Using Hosted Payment Form as an example:
- If a merchant uses Hosted Payment Form to perform an authorization, you could decide not to charge this instance of payment form usage, but instead bundle the cost into the authorization charge.
- However, if the payer used Hosted Payment Form for a token inquiry, you could charge the payment form usage.
- Contact Mastercard Gateway for complete details on the contents and format of Web Services reports and how they could be used for your analysis and billing requirements.
Event records in the report are grouped by EDR ID and then by service.
The integrity of billing data is important, as a simple corruption in a file can result in customers being overcharged. Billing data is protected from corruption within the gateway, but downloading billing data to your system and processing it introduces possible avenues for corruption.
To counter this, the gateway adds data to each billing record that lets you detect errors — the CRC field.

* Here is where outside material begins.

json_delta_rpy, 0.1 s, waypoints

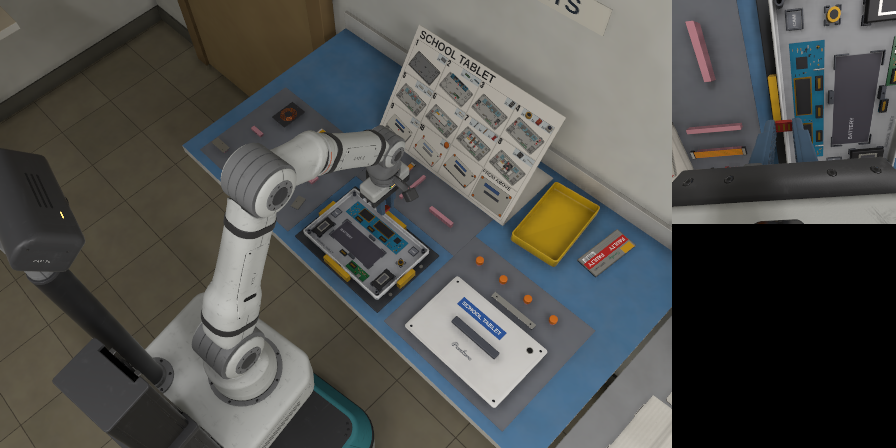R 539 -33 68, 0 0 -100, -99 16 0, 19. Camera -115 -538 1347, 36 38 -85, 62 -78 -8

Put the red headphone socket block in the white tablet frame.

You can use an algorithm to verify the CRC field and the validity of the record.
The algorithm is:
- Take the record: exclude the CRC field and the first comma, but include a terminating newline.

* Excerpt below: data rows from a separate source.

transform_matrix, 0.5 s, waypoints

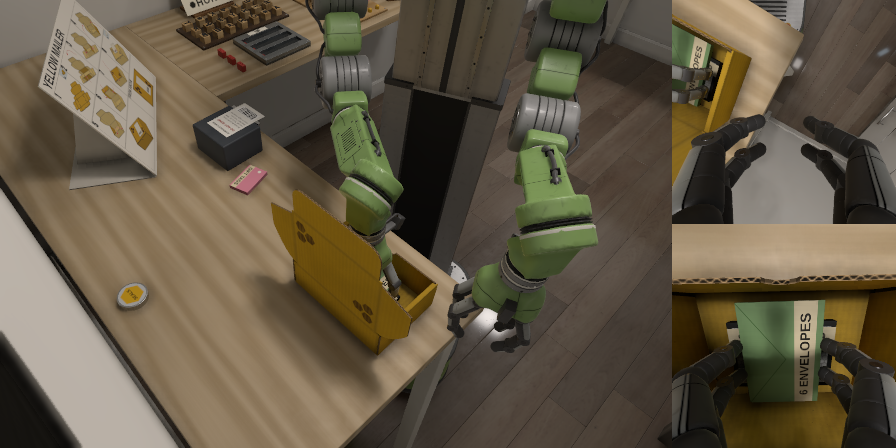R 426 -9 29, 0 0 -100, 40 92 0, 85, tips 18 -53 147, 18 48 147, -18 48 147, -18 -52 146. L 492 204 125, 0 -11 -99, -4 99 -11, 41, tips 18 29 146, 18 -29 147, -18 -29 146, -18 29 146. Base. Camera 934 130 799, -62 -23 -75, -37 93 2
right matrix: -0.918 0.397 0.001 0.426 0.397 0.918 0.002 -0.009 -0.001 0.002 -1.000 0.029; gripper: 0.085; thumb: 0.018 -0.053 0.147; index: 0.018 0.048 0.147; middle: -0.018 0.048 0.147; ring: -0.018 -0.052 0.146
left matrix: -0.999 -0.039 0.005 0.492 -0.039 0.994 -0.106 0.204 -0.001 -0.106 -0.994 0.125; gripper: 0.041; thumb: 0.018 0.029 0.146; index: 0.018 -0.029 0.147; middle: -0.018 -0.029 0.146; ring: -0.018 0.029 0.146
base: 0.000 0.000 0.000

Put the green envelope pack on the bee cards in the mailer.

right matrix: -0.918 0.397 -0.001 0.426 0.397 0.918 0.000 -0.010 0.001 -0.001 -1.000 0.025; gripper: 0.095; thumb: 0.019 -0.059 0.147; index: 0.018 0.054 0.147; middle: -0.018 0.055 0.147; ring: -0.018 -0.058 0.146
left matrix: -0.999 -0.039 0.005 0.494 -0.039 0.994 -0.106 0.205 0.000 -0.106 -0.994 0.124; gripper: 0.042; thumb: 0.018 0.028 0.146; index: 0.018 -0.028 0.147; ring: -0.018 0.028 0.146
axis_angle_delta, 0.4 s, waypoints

- Convert the record to bytes using UTF-8 encoding.
- Calculate the CRC32 using the algorithm described in http://www.ece.cmu.edu/~koopman/networks/dsn02/dsn02_koopman.pdf
- Express the result in hexadecimal, zero padded to length 8.
- If the CRC that you calculate is identical to the CRC shown in the record, there is negligible probability that the record is corrupted.
- As CRC32 is widely used (ZIP, MPG, Ethernet etc), there are many off-the-shelf implementations in many languages available for use.